A explanação acima abrange o sentido literal do vocábulo licere, instigando-me a caminhar em direção à compreensão dos significados assumidos pelo lazer em um contexto determinado social e historicamente. Neste percurso, é importante considerar as reflexões já sistematizadas, sobre a questão, por estudiosos brasileiros do lazer.

Marinho (1979) afirma que o latim licere está relacionado com o tempo. Conforme suas constatações, os romanos racionalizaram o trabalho dos escravos e, para preservá-los, permitiam um tempo livre das obrigações cotidianas para cuidarem de si, zelarem por suas coisas e cultivarem suas artes. Para o autor, a estas “horas de lazer” foi dado o nome licere, isto é,

[...] as horas disponíveis para atividades voluntárias, que nada tinham a ver com a jornada de trabalho a que o escravo estava obrigado ou a atividade que lhe era própria. Este direito ao lazer tornou-se consuetudinário, principalmente entre os gladiadores. Assim, entre os romanos, o lazer (licere) passou a ser, sobretudo, o tempo de que o escravo dispunha livremente, para as suas atividades voluntárias. (MARINHO, 1979, p.18). Se o lazer é tomado como sinônimo das horas disponíveis para o “não trabalho” dos escravos, implícita está a idéia do exercício permitido de atividades desvinculadas do tempo dedicado aos deveres e obrigações. Observa-se, assim, que ao caracterizar o lazer na antiguidade o autor destaca a dimensão temporal do objeto. Esta observação sobre a raiz

etimológica do lazer coincide com os sentidos por ele incorporados na modernidade, freqüentemente associados com “horas disponíveis”, com um tempo de “não trabalho” a ser “livremente” empregado.

Como Elias (1998) assinala, antes da ocorrência da era moderna a sociedade não apresentava a necessidade de medir o tempo, de separar o curso da vida em frações estanques. Foi entre os séculos XVII e XVIII que se desenvolveu esta noção padronizada, modificando profundamente a compreensão do tempo como algo natural, regido pelo movimento da lua ou do sol, do ciclo das estações, da alternância do dia e da noite.

A noção de tempo já existia desde épocas mais antigas. Mas, na era moderna, especialmente a partir da chamada revolução industrial, esta noção foi ressignificada. Dessa maneira, o tempo passa a ser relacionado, principalmente, à divisão social do trabalho engendrada pelo modo de produção industrial capitalista, cuja lógica possibilitou também a histórica produção do chamado tempo livre, como indicam as reflexões de Thompson (1991).

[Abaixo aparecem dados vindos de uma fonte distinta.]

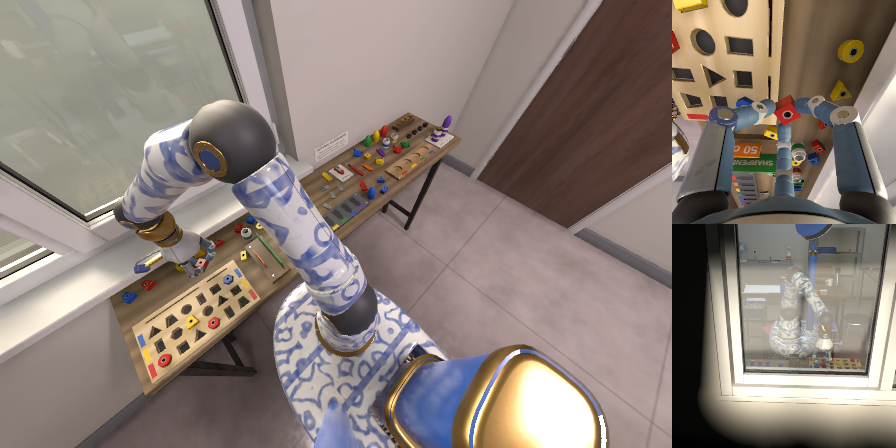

Consultando as obras citadas por Marinho (1979) na parte de seu texto dedicada à análise das raízes etimológicas do lazer12, verifiquei que nenhuma delas indicava que o sentido original do vocábulo licere dizia respeito à questão do tempo, tampouco que o entendimento de lazer como o direito dos escravos a um tempo disponível após a jornada de trabalho era próprio dos costumes da antiguidade. Mesmo que os escravos dispusessem de momentos de descanso, e mesmo que os gladiadores pudessem vivenciar algumas atividades livremente escolhidas, a interpretação de Marinho (1979) precisa ser cuidadosamente repensada.

A questão do direito dos escravos romanos ao lazer é outro aspecto destacado por Marinho (1979) que necessita ser discutido. Conforme indicam estudiosos da história antiga, tais como Rouland (1997); Salles (1987) e Theml (1998), os escravos não detinham quaisquer

12

direitos, pois eles próprios eram objetos de direito de seus senhores. Um escravo não era obrigado apenas a cumprir uma determinada jornada de trabalho, mas, a dedicar toda a sua existência ao senhor, pelo menos enquanto estivesse nessa condição de total subordinação.13

Do mesmo modo, se na sociedade romana nem mesmo os comerciantes, pastores e outros integrantes da plebe eram considerados dignos de se valerem da proteção das leis, que dizer dos escravos romanos? Os direitos eram garantidos somente aos membros da aristocracia patrícia, o que implicava, necessariamente, o cumprimento de uma série de deveres. Como sublinha Rouland (1997), no rigor das hierarquias sociais e políticas romanas, os governados eram submetidos aos dirigentes, ou seja, os pobres viviam sob o jugo dos ricos e, os escravos, dos seus senhores. De acordo com a minha interpretação, o que fica claro é que as palavras latinas licere/licet estavam relacionadas com o permitido como concessão, e não como direito.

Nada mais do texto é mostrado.